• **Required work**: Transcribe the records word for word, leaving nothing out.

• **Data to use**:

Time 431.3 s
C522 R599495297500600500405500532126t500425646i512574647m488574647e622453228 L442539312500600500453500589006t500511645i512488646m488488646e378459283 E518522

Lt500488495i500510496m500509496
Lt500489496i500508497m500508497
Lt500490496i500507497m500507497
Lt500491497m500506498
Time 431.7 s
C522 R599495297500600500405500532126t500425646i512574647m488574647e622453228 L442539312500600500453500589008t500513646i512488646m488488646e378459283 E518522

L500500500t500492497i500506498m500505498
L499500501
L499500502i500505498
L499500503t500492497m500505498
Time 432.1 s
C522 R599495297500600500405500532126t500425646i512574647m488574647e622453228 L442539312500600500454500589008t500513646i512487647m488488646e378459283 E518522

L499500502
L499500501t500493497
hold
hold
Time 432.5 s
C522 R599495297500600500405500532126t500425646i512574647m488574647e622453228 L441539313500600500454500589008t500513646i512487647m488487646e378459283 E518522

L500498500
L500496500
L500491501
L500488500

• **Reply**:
Time 431.3 s
C522 R599495297500600500405500532126t500425646i512574647m488574647e622453228 L442539312500600500453500589006t500511645i512488646m488488646e378459283 E518522

Lt500488495i500510496m500509496
Lt500489496i500508497m500508497
Lt500490496i500507497m500507497
Lt500491497m500506498
Time 431.7 s
C522 R599495297500600500405500532126t500425646i512574647m488574647e622453228 L442539312500600500453500589008t500513646i512488646m488488646e378459283 E518522

L500500500t500492497i500506498m500505498
L499500501
L499500502i500505498
L499500503t500492497m500505498
Time 432.1 s
C522 R599495297500600500405500532126t500425646i512574647m488574647e622453228 L442539312500600500454500589008t500513646i512487647m488488646e378459283 E518522

L499500502
L499500501t500493497
hold
hold
Time 432.5 s
C522 R599495297500600500405500532126t500425646i512574647m488574647e622453228 L441539313500600500454500589008t500513646i512487647m488487646e378459283 E518522

L500498500
L500496500
L500491501
L500488500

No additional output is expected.